Le propre des généralisations est de rassembler sous une sorte d'hypostase générique
des textes dont chacun visait son but propre, indépendamment des autres et parfois même de
toute préoccupation générique. Cette démarche classificatoire est sans doute nécessaire à un
certain moment de la recherche critique. Mais il ne faut pas oublier que ce qui est valide pour
les objets du monde, les pierres, les arbres, les animaux etc, est entaché de subjectivité
Bozzetto, Roger. “Á contre temps : retour sur quelques ‘évidences’ de la critique en ‘fantastique’.” EREA 5.214
(automne 2007): 8-16. <www.e-rea.org>
9. lorsqu'il s'agit de classer les artefacts humains, surtout lorsque, comme les textes ils sont
doublement imbibés de symbolisme. Celui de la langue d'abord, et celui des cultures différentes
ensuite, sans parler des stratégies de légitimation propres à chaque époque pour chaque
culture, qui créent et valorisent certaines approches, certains textes plutôt que d'autres.

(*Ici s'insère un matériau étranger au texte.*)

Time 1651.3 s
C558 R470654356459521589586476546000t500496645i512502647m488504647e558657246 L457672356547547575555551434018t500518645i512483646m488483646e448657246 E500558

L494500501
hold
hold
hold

C'est pourquoi, l'universalité des concepts critiques, qui est peut-être un idéal, doit
prendre en compte, pour être élaborée de manière utile, l'hétérogénéité des textes, des
cultures, des époques et des théories. Il me semble qu'avant d'aboutir, et comme un échelon
médian, il est nécessaire de bien définir les notions historiques du champ, ainsi que leurs règles
de combinaison éventuelles. La notion de “fantastique” pour prendre un exemple gagnerait à
être précisée selon les textes étudiés, la langue, la culture, l'époque et le contexte social et
symbolique.
Non seulement il existe un “fantastique aux effets d'ambiguïté”, mais cette ambiguïté
ne prend pas les mêmes formes dans “La Vénus d'Ille” et dans “Les armes secrètes”. Le
“fantastique aux effets d'horreur” est différent selon que l'on songe au “Horla” de 1887 ou à
Carrie de Stephen King. Le “fantastique aux effets de grotesque” est lui aussi différent si l'on se
réfère à “La métamorphose” ou à “l'Homme au sable”. Les effets des textes reconnus comme
“fantastiques” en Italie, chez Buzzati par exemple, sont proches de l'allégorie, même si celle-ci
apparaît peu claire. Mais cette suspension du sens, qui laisse planer un trouble comme dans
“Panique à la Scala”, ou “Douce Nuit”, est semblable et différente des textes de Silvina Ocampo,
à quoi on peut les comparer pourtant. On pourrait s'interroger aussi sur l'importance des arrière
fonds religieux : les effets de fantastique sont–ils semblable ou différents selon que les écrivains
sont d'obédience catholique ou protestante ou autre?
La conclusion provisoire à titrer de ces quelques remarques semble être que l'important
est de s'attacher aux textes et à leur fonctionnement, en relation chaque fois avec les divers
contextes (idéologiques, politiques, esthétiques) dans lesquels ils sont écrits. Le but sera de
mettre au clair quels types d'effets de fantastique ils produisent, ensuite de voir comment
mettre ces effets en rapport avec ces contextes, enfin d'opérer de façon valide des
rapprochements éventuels, de similitude ou de différenciation avec d'autres textes réputés
fantastiques à divers titres, ou grotesques, ou appartenant au “real maravilloso” ou encore aux
divers “réalismes”. C'est dire le travail qui reste à faire.